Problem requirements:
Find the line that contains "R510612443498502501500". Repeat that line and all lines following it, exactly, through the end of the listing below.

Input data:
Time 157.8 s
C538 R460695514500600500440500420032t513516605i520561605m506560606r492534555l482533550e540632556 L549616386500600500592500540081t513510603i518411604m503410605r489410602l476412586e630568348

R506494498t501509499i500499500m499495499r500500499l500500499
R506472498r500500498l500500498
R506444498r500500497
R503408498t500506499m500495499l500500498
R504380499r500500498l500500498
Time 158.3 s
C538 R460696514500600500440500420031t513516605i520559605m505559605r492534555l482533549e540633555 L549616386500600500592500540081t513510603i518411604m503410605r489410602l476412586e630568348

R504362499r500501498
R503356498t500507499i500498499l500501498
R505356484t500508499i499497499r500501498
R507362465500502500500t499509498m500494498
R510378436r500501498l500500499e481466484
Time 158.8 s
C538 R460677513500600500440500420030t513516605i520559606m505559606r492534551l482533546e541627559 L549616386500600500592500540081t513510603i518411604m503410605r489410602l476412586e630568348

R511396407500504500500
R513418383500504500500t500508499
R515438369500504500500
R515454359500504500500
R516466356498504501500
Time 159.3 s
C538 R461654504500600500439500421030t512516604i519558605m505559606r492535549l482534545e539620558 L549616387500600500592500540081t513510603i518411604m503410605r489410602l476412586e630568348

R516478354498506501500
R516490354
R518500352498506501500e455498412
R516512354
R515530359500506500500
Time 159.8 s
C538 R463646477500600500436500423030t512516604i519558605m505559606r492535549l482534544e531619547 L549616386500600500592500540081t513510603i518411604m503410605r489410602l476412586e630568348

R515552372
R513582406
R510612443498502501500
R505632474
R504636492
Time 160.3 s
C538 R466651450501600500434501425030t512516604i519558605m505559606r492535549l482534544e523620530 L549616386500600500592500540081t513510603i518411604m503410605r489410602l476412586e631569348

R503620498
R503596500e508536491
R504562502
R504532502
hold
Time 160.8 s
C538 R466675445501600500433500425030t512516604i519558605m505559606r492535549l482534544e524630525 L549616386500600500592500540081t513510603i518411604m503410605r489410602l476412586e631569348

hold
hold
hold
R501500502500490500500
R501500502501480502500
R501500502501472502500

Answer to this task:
R510612443498502501500
R505632474
R504636492
Time 160.3 s
C538 R466651450501600500434501425030t512516604i519558605m505559606r492535549l482534544e523620530 L549616386500600500592500540081t513510603i518411604m503410605r489410602l476412586e631569348

R503620498
R503596500e508536491
R504562502
R504532502
hold
Time 160.8 s
C538 R466675445501600500433500425030t512516604i519558605m505559606r492535549l482534544e524630525 L549616386500600500592500540081t513510603i518411604m503410605r489410602l476412586e631569348

hold
hold
hold
R501500502500490500500
R501500502501480502500
R501500502501472502500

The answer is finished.